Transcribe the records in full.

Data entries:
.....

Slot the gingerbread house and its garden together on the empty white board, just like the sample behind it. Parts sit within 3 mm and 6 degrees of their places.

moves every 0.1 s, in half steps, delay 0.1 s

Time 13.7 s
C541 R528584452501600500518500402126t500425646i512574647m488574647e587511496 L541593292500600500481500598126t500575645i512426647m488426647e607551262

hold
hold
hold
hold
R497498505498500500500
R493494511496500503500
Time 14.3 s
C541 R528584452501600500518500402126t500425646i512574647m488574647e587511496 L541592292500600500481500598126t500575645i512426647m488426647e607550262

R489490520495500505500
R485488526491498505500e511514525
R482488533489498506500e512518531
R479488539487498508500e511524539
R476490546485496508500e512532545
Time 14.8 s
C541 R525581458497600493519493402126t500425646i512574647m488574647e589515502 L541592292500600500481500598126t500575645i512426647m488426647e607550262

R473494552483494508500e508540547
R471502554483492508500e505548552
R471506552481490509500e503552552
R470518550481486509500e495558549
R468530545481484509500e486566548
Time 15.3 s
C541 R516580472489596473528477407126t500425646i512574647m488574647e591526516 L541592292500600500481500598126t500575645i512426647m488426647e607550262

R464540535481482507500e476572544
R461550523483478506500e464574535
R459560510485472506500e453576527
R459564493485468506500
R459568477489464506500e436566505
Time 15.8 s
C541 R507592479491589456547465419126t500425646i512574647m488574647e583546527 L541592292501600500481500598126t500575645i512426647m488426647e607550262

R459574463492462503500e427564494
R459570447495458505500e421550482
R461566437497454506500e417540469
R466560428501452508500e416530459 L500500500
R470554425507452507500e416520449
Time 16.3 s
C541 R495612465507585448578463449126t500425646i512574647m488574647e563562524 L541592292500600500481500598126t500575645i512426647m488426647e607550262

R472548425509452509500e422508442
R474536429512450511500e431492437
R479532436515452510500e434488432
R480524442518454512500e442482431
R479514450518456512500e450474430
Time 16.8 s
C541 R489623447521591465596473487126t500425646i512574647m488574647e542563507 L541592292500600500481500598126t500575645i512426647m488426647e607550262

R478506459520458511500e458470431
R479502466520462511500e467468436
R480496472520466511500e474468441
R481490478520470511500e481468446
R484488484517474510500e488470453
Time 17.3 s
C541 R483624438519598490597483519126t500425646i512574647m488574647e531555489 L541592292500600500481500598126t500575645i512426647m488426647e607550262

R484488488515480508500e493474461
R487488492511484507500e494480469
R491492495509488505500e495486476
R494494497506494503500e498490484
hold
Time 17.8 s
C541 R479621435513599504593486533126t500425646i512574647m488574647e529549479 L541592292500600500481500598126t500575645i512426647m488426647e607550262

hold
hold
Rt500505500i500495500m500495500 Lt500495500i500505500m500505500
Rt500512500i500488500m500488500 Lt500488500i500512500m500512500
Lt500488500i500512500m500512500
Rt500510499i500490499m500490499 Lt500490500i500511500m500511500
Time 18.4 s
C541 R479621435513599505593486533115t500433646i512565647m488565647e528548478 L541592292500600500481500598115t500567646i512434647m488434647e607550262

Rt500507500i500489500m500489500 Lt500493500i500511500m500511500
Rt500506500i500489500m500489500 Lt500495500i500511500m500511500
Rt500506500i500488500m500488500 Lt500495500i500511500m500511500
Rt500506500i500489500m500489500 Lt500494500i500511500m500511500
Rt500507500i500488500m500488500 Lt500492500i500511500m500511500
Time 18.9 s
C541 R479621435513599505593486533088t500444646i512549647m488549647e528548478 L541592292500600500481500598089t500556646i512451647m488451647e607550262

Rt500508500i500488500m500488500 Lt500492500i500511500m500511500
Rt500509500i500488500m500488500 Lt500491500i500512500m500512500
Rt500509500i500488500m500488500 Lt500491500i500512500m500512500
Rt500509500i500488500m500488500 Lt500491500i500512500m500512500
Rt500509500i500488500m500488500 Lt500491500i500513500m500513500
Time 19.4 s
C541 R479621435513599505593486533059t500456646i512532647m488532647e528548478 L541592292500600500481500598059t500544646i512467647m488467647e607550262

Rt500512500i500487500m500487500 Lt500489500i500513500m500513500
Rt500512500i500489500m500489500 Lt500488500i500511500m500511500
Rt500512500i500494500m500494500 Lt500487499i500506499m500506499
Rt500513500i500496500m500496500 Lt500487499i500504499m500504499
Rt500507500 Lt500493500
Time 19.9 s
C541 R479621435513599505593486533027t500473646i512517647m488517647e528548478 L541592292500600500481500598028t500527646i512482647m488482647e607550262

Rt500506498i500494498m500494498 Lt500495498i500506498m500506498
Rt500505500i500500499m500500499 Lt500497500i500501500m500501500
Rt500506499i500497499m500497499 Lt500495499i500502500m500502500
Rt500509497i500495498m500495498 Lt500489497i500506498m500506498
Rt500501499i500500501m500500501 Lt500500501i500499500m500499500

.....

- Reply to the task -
Slot the gingerbread house and its garden together on the empty white board, just like the sample behind it. Parts sit within 3 mm and 6 degrees of their places.

moves every 0.1 s, in half steps, delay 0.1 s

Time 13.7 s
C541 R528584452501600500518500402126t500425646i512574647m488574647e587511496 L541593292500600500481500598126t500575645i512426647m488426647e607551262

hold
hold
hold
hold
R497498505498500500500
R493494511496500503500
Time 14.3 s
C541 R528584452501600500518500402126t500425646i512574647m488574647e587511496 L541592292500600500481500598126t500575645i512426647m488426647e607550262

R489490520495500505500
R485488526491498505500e511514525
R482488533489498506500e512518531
R479488539487498508500e511524539
R476490546485496508500e512532545
Time 14.8 s
C541 R525581458497600493519493402126t500425646i512574647m488574647e589515502 L541592292500600500481500598126t500575645i512426647m488426647e607550262

R473494552483494508500e508540547
R471502554483492508500e505548552
R471506552481490509500e503552552
R470518550481486509500e495558549
R468530545481484509500e486566548
Time 15.3 s
C541 R516580472489596473528477407126t500425646i512574647m488574647e591526516 L541592292500600500481500598126t500575645i512426647m488426647e607550262

R464540535481482507500e476572544
R461550523483478506500e464574535
R459560510485472506500e453576527
R459564493485468506500
R459568477489464506500e436566505
Time 15.8 s
C541 R507592479491589456547465419126t500425646i512574647m488574647e583546527 L541592292501600500481500598126t500575645i512426647m488426647e607550262

R459574463492462503500e427564494
R459570447495458505500e421550482
R461566437497454506500e417540469
R466560428501452508500e416530459 L500500500
R470554425507452507500e416520449
Time 16.3 s
C541 R495612465507585448578463449126t500425646i512574647m488574647e563562524 L541592292500600500481500598126t500575645i512426647m488426647e607550262

R472548425509452509500e422508442
R474536429512450511500e431492437
R479532436515452510500e434488432
R480524442518454512500e442482431
R479514450518456512500e450474430
Time 16.8 s
C541 R489623447521591465596473487126t500425646i512574647m488574647e542563507 L541592292500600500481500598126t500575645i512426647m488426647e607550262

R478506459520458511500e458470431
R479502466520462511500e467468436
R480496472520466511500e474468441
R481490478520470511500e481468446
R484488484517474510500e488470453
Time 17.3 s
C541 R483624438519598490597483519126t500425646i512574647m488574647e531555489 L541592292500600500481500598126t500575645i512426647m488426647e607550262

R484488488515480508500e493474461
R487488492511484507500e494480469
R491492495509488505500e495486476
R494494497506494503500e498490484
hold
Time 17.8 s
C541 R479621435513599504593486533126t500425646i512574647m488574647e529549479 L541592292500600500481500598126t500575645i512426647m488426647e607550262

hold
hold
Rt500505500i500495500m500495500 Lt500495500i500505500m500505500
Rt500512500i500488500m500488500 Lt500488500i500512500m500512500
Lt500488500i500512500m500512500
Rt500510499i500490499m500490499 Lt500490500i500511500m500511500
Time 18.4 s
C541 R479621435513599505593486533115t500433646i512565647m488565647e528548478 L541592292500600500481500598115t500567646i512434647m488434647e607550262

Rt500507500i500489500m500489500 Lt500493500i500511500m500511500
Rt500506500i500489500m500489500 Lt500495500i500511500m500511500
Rt500506500i500488500m500488500 Lt500495500i500511500m500511500
Rt500506500i500489500m500489500 Lt500494500i500511500m500511500
Rt500507500i500488500m500488500 Lt500492500i500511500m500511500
Time 18.9 s
C541 R479621435513599505593486533088t500444646i512549647m488549647e528548478 L541592292500600500481500598089t500556646i512451647m488451647e607550262

Rt500508500i500488500m500488500 Lt500492500i500511500m500511500
Rt500509500i500488500m500488500 Lt500491500i500512500m500512500
Rt500509500i500488500m500488500 Lt500491500i500512500m500512500
Rt500509500i500488500m500488500 Lt500491500i500512500m500512500
Rt500509500i500488500m500488500 Lt500491500i500513500m500513500
Time 19.4 s
C541 R479621435513599505593486533059t500456646i512532647m488532647e528548478 L541592292500600500481500598059t500544646i512467647m488467647e607550262

Rt500512500i500487500m500487500 Lt500489500i500513500m500513500
Rt500512500i500489500m500489500 Lt500488500i500511500m500511500
Rt500512500i500494500m500494500 Lt500487499i500506499m500506499
Rt500513500i500496500m500496500 Lt500487499i500504499m500504499
Rt500507500 Lt500493500
Time 19.9 s
C541 R479621435513599505593486533027t500473646i512517647m488517647e528548478 L541592292500600500481500598028t500527646i512482647m488482647e607550262

Rt500506498i500494498m500494498 Lt500495498i500506498m500506498
Rt500505500i500500499m500500499 Lt500497500i500501500m500501500
Rt500506499i500497499m500497499 Lt500495499i500502500m500502500
Rt500509497i500495498m500495498 Lt500489497i500506498m500506498
Rt500501499i500500501m500500501 Lt500500501i500499500m500499500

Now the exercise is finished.